Saturday, August 11, 2007

Home

I have resisted saying that these last 2+ years we have been here in Edmonton. Home is suppose to be Winnipeg where I lived for 30 years! I was very glad to make it home yesterday. The driving was very loooong. We did it in one day on the way their CRAZY is all I have to say about that!! Our drive back was alot better, we did it in 2 days this time. No frenzied 15 hour drive, a nice broken up one.

We had a great visit. Saw friends and laughed, saw friends and visited saw friends and cried. My BFF girls were dancing at the Chilean Pavillion for Folklorama and we went and watched, we had some good food and watched Alli And Bella dance.

My sister and I went to the Nickelback concert.
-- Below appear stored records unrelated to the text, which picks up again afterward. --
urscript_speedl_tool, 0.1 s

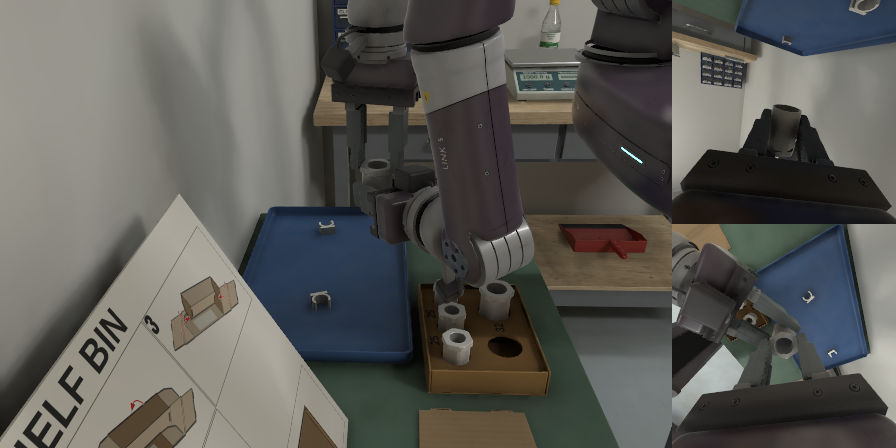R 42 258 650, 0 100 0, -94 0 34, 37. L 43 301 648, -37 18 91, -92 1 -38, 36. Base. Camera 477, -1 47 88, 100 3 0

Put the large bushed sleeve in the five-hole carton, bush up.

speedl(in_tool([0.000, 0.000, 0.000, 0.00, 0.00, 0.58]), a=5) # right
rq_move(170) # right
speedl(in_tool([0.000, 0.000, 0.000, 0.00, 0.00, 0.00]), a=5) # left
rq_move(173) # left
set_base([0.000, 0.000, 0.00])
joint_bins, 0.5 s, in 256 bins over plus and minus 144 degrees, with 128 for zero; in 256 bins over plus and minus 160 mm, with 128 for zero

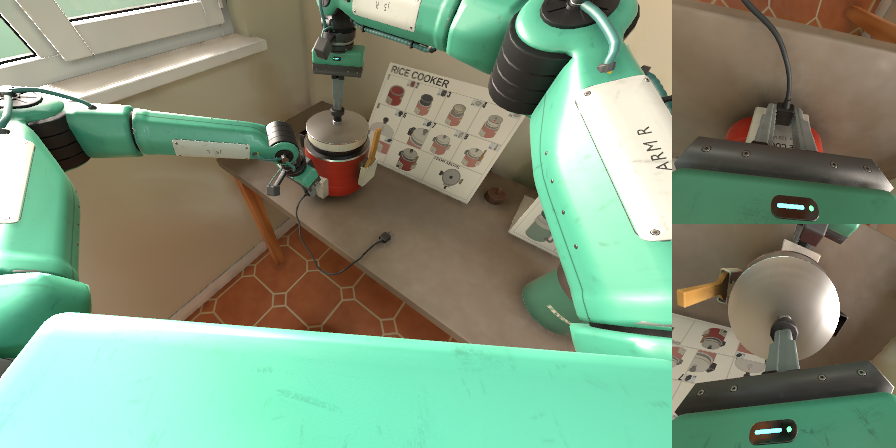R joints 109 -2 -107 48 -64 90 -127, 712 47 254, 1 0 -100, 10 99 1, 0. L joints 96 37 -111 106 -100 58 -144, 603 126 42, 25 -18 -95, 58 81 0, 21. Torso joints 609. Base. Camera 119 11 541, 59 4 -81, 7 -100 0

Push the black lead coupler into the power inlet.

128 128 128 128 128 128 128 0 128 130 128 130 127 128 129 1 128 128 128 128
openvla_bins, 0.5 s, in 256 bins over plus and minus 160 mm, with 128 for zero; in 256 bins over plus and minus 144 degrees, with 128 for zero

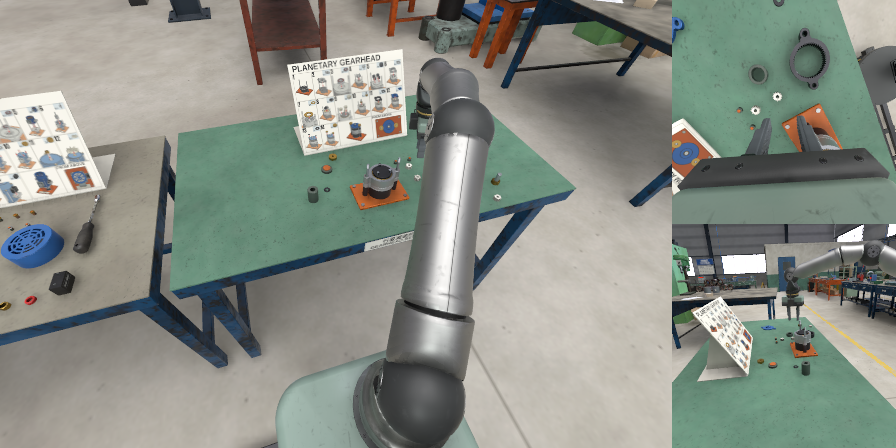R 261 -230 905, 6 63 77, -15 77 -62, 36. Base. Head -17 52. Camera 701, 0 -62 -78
It was frickin awesome!! I have loved them for a long time and it was just fluke that they ended up in Winnipeg when we were there, a sure sign that I was to go I figure or thats what I tell Bruce, I have gone a little crazy with concert tickets lately. I'm going to Keith Urban in September and Brad Paisley in October. Nickelback was my sisters 1st concert ever, she got jipped out of going to Tim McGraw with me a few years back (damn assh**e ex-boyfriends)

There are some things we miss about Winnipeg, sadly they have to do with food LOL. So back with me I brought potatoes, tomatoes, rice, and Jeannes cake. ALberta potatoes sucks the big one, don't ask me why? But they do. Jeannes cake we grew up on and they are really just a standard cake with this yummy shortbread bottom. Love it!!

But as usual time flew while we were there, my Mom came back with us so that made leaving easier.

The next time we go back my sister will have had her baby, a little girl Israel Jade (not sure if that is how they will spell Israel?)

I had one more thing happen when we were there but that deserves another post of it's own. So I will sign off and try and get thru preparing that one.